Isoproterenol induces mitogenesis in MCT and LLC-PK₁ tubular cells

This study assessed the effects of exogenous isoproterenol on the proliferation of the proximal tubular cell lines MCT and LLC-PK₁. Both cell lines express β-adrenergic receptors as demonstrated by Scatchard analysis of binding data, receptor-cross linking studies, and mRNA expression for β₂-adrenergic receptors, Isoproterenol (10^-7 M) for 15 min stimulated the formation of intracellular cAMP in MCT cells (controls, 8.0 ± 0.7; isoproterenol, 12.6 ± 0.89 fmol of cAMP/μg of protein; P < 0.01). This effect was blocked by the β-receptor antagonist propranolol (10^-6 M). Isoproterenol, in a dose-dependent manner, also induced proliferation in MCT and LLC-PK₁ cells, as measured by (³H)thymidine incorporation and direct cell counts. Time-course experiments demonstrated maximal mitogenesis 48 h after a single dose of 10^-7 M isoproterenol.
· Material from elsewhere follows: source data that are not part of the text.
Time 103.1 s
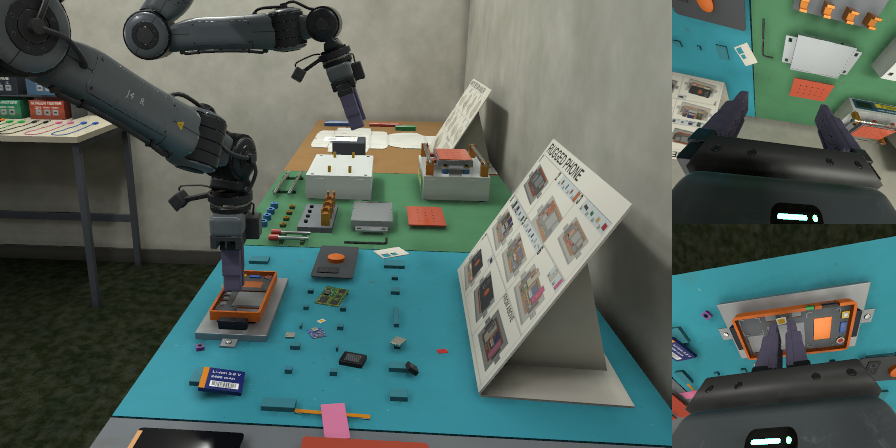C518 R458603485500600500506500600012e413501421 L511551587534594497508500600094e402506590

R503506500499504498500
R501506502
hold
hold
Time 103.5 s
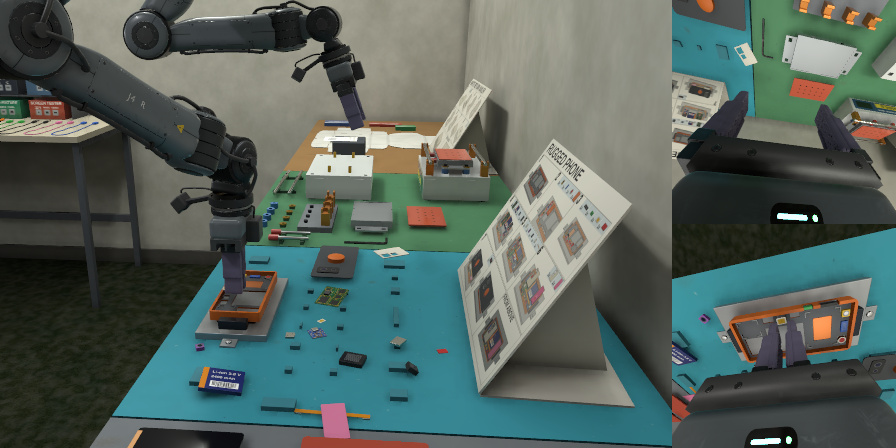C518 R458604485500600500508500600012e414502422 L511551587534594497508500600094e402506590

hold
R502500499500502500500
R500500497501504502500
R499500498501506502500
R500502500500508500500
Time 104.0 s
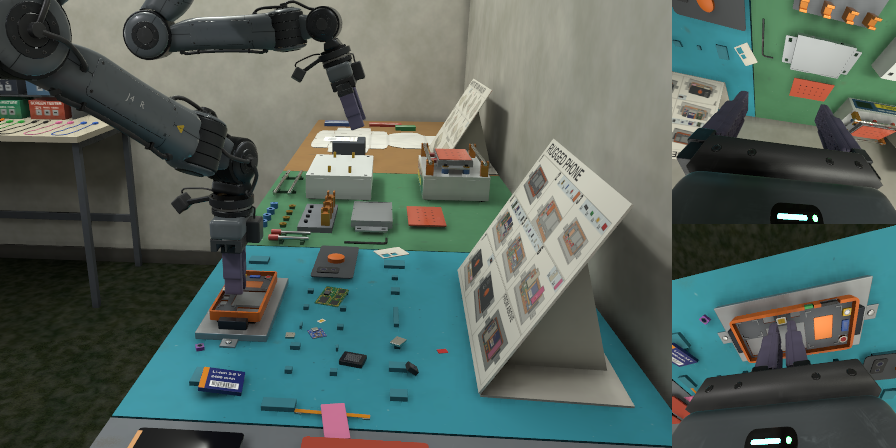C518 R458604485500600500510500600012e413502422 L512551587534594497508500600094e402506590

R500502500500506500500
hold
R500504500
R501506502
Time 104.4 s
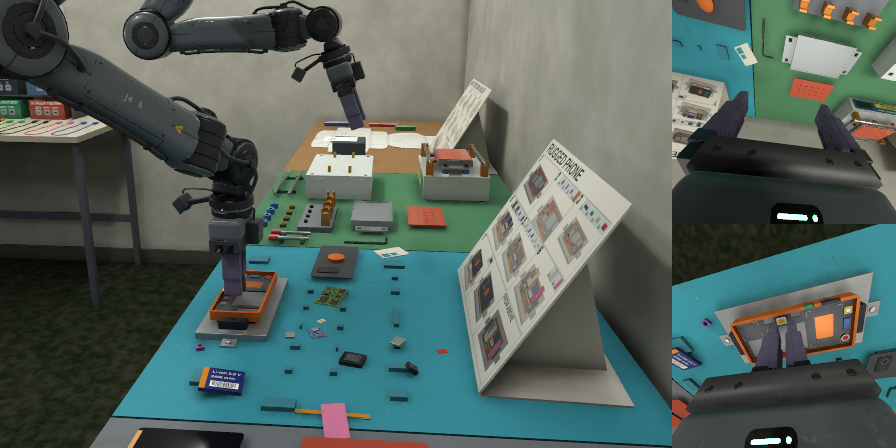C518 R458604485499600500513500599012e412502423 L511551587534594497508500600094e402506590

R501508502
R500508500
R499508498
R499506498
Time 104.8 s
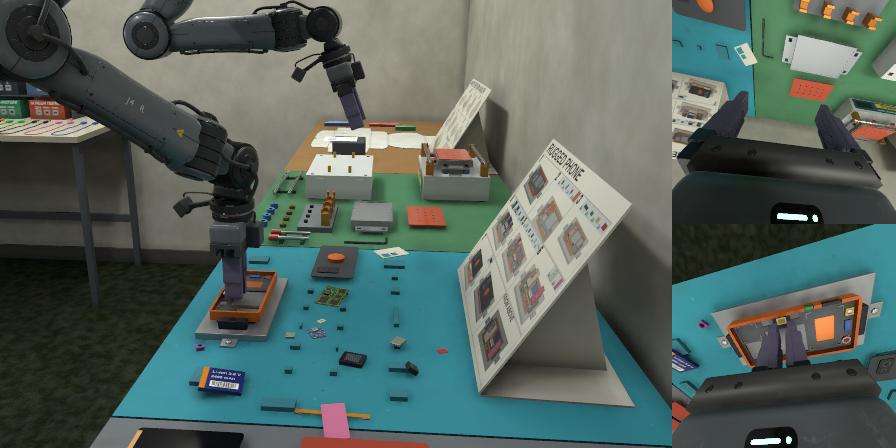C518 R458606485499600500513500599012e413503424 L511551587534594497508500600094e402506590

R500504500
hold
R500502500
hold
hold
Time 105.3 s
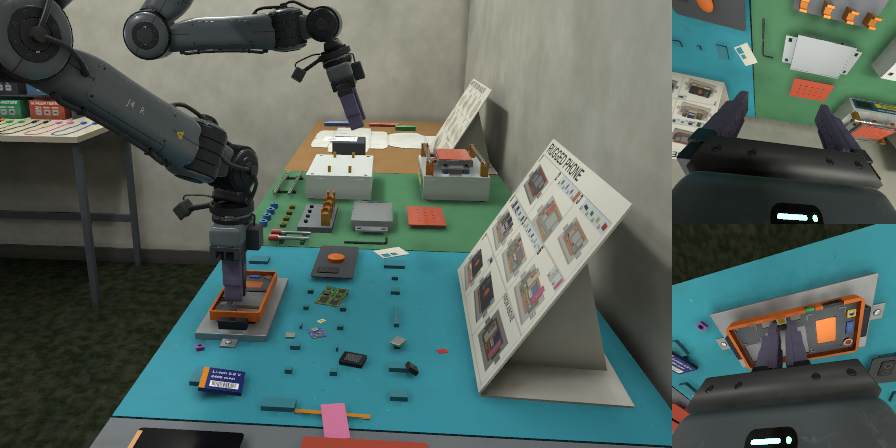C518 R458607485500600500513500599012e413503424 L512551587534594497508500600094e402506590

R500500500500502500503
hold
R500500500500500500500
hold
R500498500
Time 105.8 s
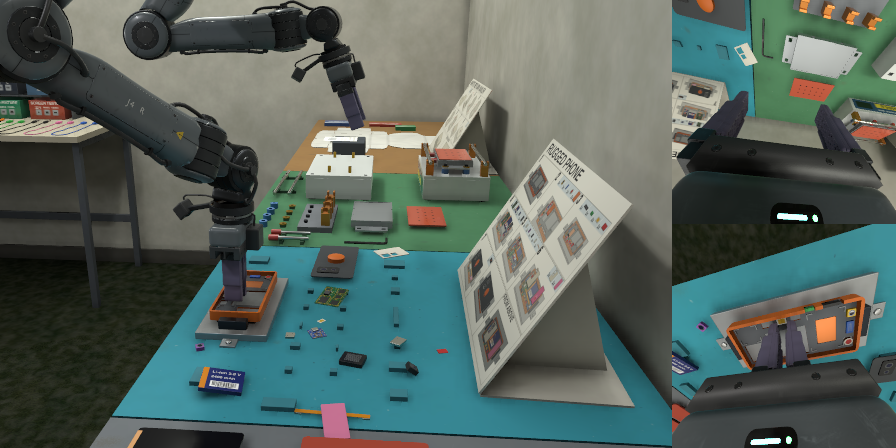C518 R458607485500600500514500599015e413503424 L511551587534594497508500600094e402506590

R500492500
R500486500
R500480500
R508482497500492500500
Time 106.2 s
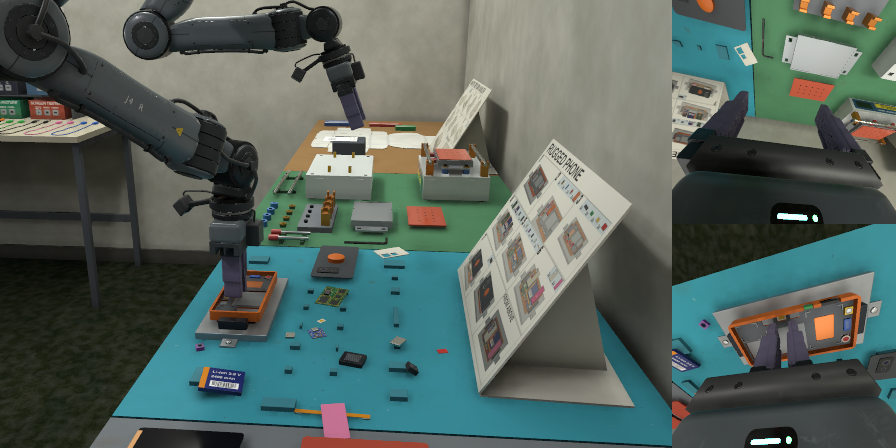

This mitogenic effect was mimicked by a stable cAMP analog or cholera toxin, but not by a cGMP analog, indicating that the isoproterenol-mediated growth effects are likely caused by cAMP. These results provide evidence that isoproterenol is a mitogenic growth factor for cultured proximal tubular cells. These findings may be important in the growth mechanisms involved in the proliferative remodeling of injured tubules after acute renal failure.